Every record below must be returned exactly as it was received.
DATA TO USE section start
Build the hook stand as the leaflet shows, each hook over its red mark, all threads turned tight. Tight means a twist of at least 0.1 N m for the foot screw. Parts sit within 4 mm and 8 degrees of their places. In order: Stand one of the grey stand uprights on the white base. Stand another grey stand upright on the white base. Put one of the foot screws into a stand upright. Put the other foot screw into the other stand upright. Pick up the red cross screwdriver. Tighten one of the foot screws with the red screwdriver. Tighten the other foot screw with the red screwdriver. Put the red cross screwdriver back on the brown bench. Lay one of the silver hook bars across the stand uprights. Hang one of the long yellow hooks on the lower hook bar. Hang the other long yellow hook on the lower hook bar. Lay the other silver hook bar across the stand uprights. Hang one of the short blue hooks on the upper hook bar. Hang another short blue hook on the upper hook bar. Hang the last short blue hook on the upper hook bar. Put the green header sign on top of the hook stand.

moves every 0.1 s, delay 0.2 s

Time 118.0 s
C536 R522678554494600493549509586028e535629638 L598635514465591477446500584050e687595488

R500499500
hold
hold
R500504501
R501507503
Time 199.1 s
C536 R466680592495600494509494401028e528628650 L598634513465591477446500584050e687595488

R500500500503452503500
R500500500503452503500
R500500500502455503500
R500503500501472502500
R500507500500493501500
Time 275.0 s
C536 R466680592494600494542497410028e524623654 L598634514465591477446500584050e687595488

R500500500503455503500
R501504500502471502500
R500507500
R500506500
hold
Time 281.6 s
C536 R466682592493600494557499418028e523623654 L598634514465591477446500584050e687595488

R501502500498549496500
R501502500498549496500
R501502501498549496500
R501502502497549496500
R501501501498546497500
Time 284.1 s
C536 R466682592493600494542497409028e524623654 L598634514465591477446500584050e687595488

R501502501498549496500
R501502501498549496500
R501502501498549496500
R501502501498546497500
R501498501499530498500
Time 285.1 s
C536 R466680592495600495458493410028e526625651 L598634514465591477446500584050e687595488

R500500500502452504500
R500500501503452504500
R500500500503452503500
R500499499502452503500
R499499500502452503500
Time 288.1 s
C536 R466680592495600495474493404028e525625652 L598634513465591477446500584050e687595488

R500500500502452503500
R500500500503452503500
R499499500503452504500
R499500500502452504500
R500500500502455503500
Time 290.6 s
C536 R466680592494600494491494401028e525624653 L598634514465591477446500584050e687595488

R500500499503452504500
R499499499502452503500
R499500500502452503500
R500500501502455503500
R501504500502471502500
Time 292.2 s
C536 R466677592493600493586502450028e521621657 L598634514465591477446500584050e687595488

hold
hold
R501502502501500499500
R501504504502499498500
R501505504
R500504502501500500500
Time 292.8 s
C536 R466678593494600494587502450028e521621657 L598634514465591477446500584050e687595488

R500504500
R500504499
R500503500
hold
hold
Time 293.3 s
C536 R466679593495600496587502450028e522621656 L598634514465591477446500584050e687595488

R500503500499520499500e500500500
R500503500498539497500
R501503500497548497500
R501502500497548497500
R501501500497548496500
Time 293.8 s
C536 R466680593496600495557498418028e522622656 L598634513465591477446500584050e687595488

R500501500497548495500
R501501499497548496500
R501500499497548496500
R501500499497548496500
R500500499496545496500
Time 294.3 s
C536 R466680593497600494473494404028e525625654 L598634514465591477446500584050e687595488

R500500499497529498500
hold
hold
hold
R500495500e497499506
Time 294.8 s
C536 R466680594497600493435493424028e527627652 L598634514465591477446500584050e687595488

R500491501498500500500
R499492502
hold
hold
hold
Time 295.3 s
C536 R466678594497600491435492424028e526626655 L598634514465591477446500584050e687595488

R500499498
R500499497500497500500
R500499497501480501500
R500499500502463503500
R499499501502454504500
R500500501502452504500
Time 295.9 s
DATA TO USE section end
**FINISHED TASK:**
Build the hook stand as the leaflet shows, each hook over its red mark, all threads turned tight. Tight means a twist of at least 0.1 N m for the foot screw. Parts sit within 4 mm and 8 degrees of their places. In order: Stand one of the grey stand uprights on the white base. Stand another grey stand upright on the white base. Put one of the foot screws into a stand upright. Put the other foot screw into the other stand upright. Pick up the red cross screwdriver. Tighten one of the foot screws with the red screwdriver. Tighten the other foot screw with the red screwdriver. Put the red cross screwdriver back on the brown bench. Lay one of the silver hook bars across the stand uprights. Hang one of the long yellow hooks on the lower hook bar. Hang the other long yellow hook on the lower hook bar. Lay the other silver hook bar across the stand uprights. Hang one of the short blue hooks on the upper hook bar. Hang another short blue hook on the upper hook bar. Hang the last short blue hook on the upper hook bar. Put the green header sign on top of the hook stand.

moves every 0.1 s, delay 0.2 s

Time 118.0 s
C536 R522678554494600493549509586028e535629638 L598635514465591477446500584050e687595488

R500499500
hold
hold
R500504501
R501507503
Time 199.1 s
C536 R466680592495600494509494401028e528628650 L598634513465591477446500584050e687595488

R500500500503452503500
R500500500503452503500
R500500500502455503500
R500503500501472502500
R500507500500493501500
Time 275.0 s
C536 R466680592494600494542497410028e524623654 L598634514465591477446500584050e687595488

R500500500503455503500
R501504500502471502500
R500507500
R500506500
hold
Time 281.6 s
C536 R466682592493600494557499418028e523623654 L598634514465591477446500584050e687595488

R501502500498549496500
R501502500498549496500
R501502501498549496500
R501502502497549496500
R501501501498546497500
Time 284.1 s
C536 R466682592493600494542497409028e524623654 L598634514465591477446500584050e687595488

R501502501498549496500
R501502501498549496500
R501502501498549496500
R501502501498546497500
R501498501499530498500
Time 285.1 s
C536 R466680592495600495458493410028e526625651 L598634514465591477446500584050e687595488

R500500500502452504500
R500500501503452504500
R500500500503452503500
R500499499502452503500
R499499500502452503500
Time 288.1 s
C536 R466680592495600495474493404028e525625652 L598634513465591477446500584050e687595488

R500500500502452503500
R500500500503452503500
R499499500503452504500
R499500500502452504500
R500500500502455503500
Time 290.6 s
C536 R466680592494600494491494401028e525624653 L598634514465591477446500584050e687595488

R500500499503452504500
R499499499502452503500
R499500500502452503500
R500500501502455503500
R501504500502471502500
Time 292.2 s
C536 R466677592493600493586502450028e521621657 L598634514465591477446500584050e687595488

hold
hold
R501502502501500499500
R501504504502499498500
R501505504
R500504502501500500500
Time 292.8 s
C536 R466678593494600494587502450028e521621657 L598634514465591477446500584050e687595488

R500504500
R500504499
R500503500
hold
hold
Time 293.3 s
C536 R466679593495600496587502450028e522621656 L598634514465591477446500584050e687595488

R500503500499520499500e500500500
R500503500498539497500
R501503500497548497500
R501502500497548497500
R501501500497548496500
Time 293.8 s
C536 R466680593496600495557498418028e522622656 L598634513465591477446500584050e687595488

R500501500497548495500
R501501499497548496500
R501500499497548496500
R501500499497548496500
R500500499496545496500
Time 294.3 s
C536 R466680593497600494473494404028e525625654 L598634514465591477446500584050e687595488

R500500499497529498500
hold
hold
hold
R500495500e497499506
Time 294.8 s
C536 R466680594497600493435493424028e527627652 L598634514465591477446500584050e687595488

R500491501498500500500
R499492502
hold
hold
hold
Time 295.3 s
C536 R466678594497600491435492424028e526626655 L598634514465591477446500584050e687595488

R500499498
R500499497500497500500
R500499497501480501500
R500499500502463503500
R499499501502454504500
R500500501502452504500
Time 295.9 s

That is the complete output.